Auch das Zensurverbot in Artikel 5 sticht nicht, aber das wird häufig missverstanden. Dort heißt es zwar: "Eine Zensur findet nicht statt." Doch das muss man im historischen Kontext sehen. Der Begriff "Zensur" meint dort eine flächendeckende, staatliche Vorzensur, wie sie im 19. Jahrhundert üblich war. Damals mussten Zeitungen ihre Artikel flächendeckend vor der Veröffentlichung einem staatlichen Kommissar zur Freigabe vorlegen. So etwas wird vom Grundgesetz ausgeschlossen. Wenn heute der Vertrieb eines bestimmten Buches als Volksverhetzung bestraft wird, ist das etwas völlig anderes.
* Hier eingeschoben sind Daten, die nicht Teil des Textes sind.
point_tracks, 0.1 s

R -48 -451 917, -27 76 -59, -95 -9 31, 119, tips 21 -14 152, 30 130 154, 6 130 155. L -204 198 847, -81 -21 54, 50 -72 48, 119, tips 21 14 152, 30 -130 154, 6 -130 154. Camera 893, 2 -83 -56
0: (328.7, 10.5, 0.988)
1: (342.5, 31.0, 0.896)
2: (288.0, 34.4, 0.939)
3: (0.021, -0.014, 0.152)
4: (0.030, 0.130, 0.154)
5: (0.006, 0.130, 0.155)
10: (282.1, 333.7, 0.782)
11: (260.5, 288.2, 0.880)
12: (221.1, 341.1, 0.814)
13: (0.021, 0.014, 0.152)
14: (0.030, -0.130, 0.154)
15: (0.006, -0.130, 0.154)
Dasselbe gilt zum Beispiel, wenn eine gewaltverherrlichende CD von der Bundesprüfstelle für jugendgefährdende Schriften aus dem Verkehr gezogen wird. Da sind wir bei den ganz normalen Schranken der Meinungsfreiheit.
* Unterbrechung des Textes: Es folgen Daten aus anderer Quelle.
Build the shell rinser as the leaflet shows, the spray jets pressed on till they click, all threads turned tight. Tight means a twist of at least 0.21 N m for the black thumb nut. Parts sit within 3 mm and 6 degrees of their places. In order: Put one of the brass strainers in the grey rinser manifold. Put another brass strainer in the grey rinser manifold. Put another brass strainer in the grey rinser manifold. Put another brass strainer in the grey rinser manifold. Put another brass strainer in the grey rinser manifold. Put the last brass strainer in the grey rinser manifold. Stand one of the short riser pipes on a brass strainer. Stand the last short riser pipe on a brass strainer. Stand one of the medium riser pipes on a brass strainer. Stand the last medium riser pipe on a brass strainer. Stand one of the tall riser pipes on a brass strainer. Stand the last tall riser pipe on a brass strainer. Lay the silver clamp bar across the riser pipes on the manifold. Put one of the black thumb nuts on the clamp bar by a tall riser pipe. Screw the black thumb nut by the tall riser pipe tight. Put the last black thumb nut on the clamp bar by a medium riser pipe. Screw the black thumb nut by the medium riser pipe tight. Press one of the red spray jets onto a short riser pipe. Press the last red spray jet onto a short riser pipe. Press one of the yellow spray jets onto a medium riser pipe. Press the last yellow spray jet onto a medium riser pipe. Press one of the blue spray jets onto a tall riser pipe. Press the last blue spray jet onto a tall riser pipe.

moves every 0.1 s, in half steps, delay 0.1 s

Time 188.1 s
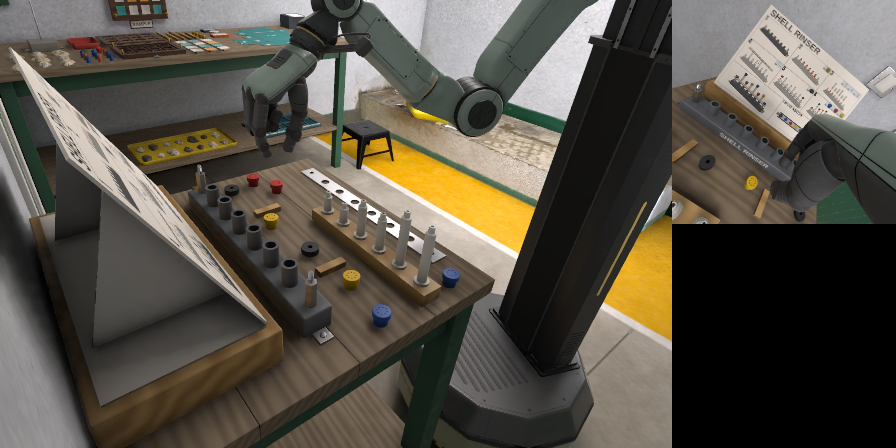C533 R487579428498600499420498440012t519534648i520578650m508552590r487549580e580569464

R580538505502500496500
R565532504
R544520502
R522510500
Was wird denn konkret passieren, wenn ab dem 1. Januar 2016 irgendwo eine unkommentierte Ausgabe von "Mein Kampf" angeboten wird – im Internet oder in einem Buchladen oder bei einer Verteilaktion in einer Fußgängerzone oder vor einer Schule?
Dann wird sich bald erweisen, wie effektiv der Volksverhetzungsparagraph ist oder ob er eventuell Lücken aufweist. Es wird vermutlich ein Staatsanwalt aktiv werden und ein Strafverfahren einleiten. Er könnte Beschlagnahmen einleiten oder Hausdurchsuchungen und dann Anklage erheben.
Wenn ich als Bürger das Buch bei einem Neonazi-Versandhändler auf der Website entdecke, kann ich Anzeige erstatten?
Ja, das kann jeder. Aber Staatsanwälte können auch selbst aktiv werden, also von Amts wegen. Man wird dann sicherlich schauen müssen, welche Staatsanwaltschaft jeweils zuständig ist – in der Regel diejenige, in deren Zuständigkeitsbereich sich die Tathandlung abspielt oder abgespielt hat. Also zum Beispiel an welchem Ort ein Versandhaus seinen Sitz hat. Jedenfalls dürfte es irgendwann zu einem Prozess kommen, und ein Gericht wird ein Urteil sprechen, gegen das dann Berufung oder Revision eingelegt werden kann. Es ist gut möglich, dass das Thema irgendwann vor dem Bundesverfassungsgericht landet. Ich gehe davon aus, dass hier einschlägige Versandhäuser oder Personen versuchen werden, die Grenzen zu testen.
Und wenn es letztlich zum Freispruch kommt?
Dann wird die Gesellschaft das entweder aushalten müssen, oder es beginnt eine Debatte, ob das Strafrecht geändert werden soll. Wenn sich die Ansicht durchsetzt, dass es hier eine unerträgliche Strafbarkeitslücke gibt, dann könnte beispielsweise der Tatbestand der Volksverhetzung im § 130 explizit so definiert werden, dass bis dahin nicht erfasste Formen der Verbreitung von "Mein Kampf" darunter fallen. Falls man sich hierfür entscheidet, wäre es Sache des Bundes, denn für das Strafgesetzbuch und eventuelle Verschärfungen ist der Bund zuständig. Das Land Bayern kann es nicht im Alleingang ändern, sondern es müsste zum Beispiel eine Bundesratsinitiative starten. Vom juristischen Standpunkt spräche nichts grundsätzlich dagegen.
Biografischer Hinweis
Christian Bickenbach ist Professor für Verwaltungsrecht, insbesondere Regulierungs- und Infrastrukturrecht an der Universität Potsdam.